As many as fifteen cases have been launched to date, but no one can be
sure of the number, since there's no requirement to inform the
public. The contesting parties choose the judges who will arbitrate,
choose which issues and legal principles are to apply and also decide
whether the public has any access to the proceedings. The design
follows the format for private arbitration cases between contesting
business interests. With the same arrogance that designed the WTO and
other international trade forums, it is assumed that these disputes
are none of the public's business--even though public laws are
under attack and taxpayers' money will pay the fines. The core
legal issue is described as damage to an investor's
property--property in the form of anticipated profits. The NAFTA
logic thus establishes the
regulatory takings doctrine the
right has promoted unsuccessfully for two decades--a retrograde
version of property rights designed to cripple or even dismantle the
administrative state's regulatory powers.
NAFTA is really an
end run around the Constitution, says Lazar.
The fundamental difference in Chapter 11, unlike other trade
agreements, is that the global corporations are free to litigate on
their own without having to ask national governments to act on their
behalf in global forums. Clearly, some of the business complaints so
far are more exotic than anyone probably anticipated. These initial
cases will set precedents, however, that major global firms can apply
later. If nobody stops this process, the national identity of
multinationals will become even weaker and less relevant, Lazar points
out, since they have status to challenge government as
class of 'legal equals.'
In Canada a private lawsuit was filed recently challenging the constitutionality of Chapter 11, since Canada's Constitution states that the government cannot delegate justice to other bodies. The Canadian government, itself embarrassed by the cases against it, expressed doubt that Chapter 11 should be included in the hemispheric agreement, though it appears to be backing away from outright opposition. In US localities, the cases are beginning to stir questions, but lawmakers and jurists are only beginning to learn the implications.

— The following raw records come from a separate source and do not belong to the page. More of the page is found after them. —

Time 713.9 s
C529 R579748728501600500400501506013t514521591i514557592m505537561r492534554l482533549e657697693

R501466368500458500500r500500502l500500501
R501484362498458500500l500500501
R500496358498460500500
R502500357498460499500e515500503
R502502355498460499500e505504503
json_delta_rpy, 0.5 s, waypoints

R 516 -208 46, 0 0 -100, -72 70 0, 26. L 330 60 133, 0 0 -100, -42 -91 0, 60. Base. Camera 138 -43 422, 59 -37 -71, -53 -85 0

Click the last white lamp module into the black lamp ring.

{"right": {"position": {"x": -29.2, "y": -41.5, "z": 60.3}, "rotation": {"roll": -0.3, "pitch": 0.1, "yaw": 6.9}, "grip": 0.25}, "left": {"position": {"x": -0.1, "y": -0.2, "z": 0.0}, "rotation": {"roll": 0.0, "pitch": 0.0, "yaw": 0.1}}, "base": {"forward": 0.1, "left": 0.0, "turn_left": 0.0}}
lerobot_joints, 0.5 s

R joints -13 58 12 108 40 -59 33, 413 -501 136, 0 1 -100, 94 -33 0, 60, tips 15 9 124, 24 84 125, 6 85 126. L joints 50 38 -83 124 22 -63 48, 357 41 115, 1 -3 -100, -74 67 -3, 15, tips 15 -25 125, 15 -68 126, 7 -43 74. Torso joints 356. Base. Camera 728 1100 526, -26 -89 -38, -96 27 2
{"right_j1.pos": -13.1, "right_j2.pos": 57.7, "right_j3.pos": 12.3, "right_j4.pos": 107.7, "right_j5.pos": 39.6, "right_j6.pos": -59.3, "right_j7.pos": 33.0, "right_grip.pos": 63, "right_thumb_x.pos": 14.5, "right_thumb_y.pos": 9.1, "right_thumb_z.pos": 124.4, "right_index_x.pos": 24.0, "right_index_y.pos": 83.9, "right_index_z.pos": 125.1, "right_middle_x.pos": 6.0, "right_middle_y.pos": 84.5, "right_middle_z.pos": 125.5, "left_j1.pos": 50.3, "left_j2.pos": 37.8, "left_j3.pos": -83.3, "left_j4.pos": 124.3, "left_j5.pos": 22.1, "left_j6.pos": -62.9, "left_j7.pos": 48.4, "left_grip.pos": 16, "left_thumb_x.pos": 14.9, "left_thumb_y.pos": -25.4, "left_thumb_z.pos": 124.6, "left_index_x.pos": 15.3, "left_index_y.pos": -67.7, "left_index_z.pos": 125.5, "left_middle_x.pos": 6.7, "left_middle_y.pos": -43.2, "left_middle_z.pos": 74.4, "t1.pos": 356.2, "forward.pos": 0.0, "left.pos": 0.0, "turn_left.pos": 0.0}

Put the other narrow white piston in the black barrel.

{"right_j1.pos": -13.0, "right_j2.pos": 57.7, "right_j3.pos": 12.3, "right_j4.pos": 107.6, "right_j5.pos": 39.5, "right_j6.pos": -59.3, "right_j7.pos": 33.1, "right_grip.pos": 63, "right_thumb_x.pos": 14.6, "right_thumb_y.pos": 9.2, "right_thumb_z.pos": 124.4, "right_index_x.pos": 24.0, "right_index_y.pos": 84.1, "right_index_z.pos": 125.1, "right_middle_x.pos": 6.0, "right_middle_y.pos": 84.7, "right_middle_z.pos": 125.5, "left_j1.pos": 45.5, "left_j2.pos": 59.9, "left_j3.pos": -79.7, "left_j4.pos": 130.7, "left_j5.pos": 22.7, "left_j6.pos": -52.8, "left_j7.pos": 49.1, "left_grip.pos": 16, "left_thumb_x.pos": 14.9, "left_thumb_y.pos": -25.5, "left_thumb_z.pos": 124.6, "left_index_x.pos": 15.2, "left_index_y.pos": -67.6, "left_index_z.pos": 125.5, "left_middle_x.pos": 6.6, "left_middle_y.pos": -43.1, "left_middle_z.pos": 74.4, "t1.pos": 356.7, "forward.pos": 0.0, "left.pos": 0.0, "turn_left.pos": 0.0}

Does George W. Bush understand what he is proposing for the Americas? Did Bill Clinton and Bush the elder understand the fundamental shift in legal foundations buried in NAFTA's fine print? They knew this is what business and finance wanted. As the public learns more, the smoking gun should become a focal point in this year's trade debate, confronting politicians with embarrassing questions about global governance. Who voted to shoot down national sovereignty? Who crowned the corporate investors the new monarchs of public values?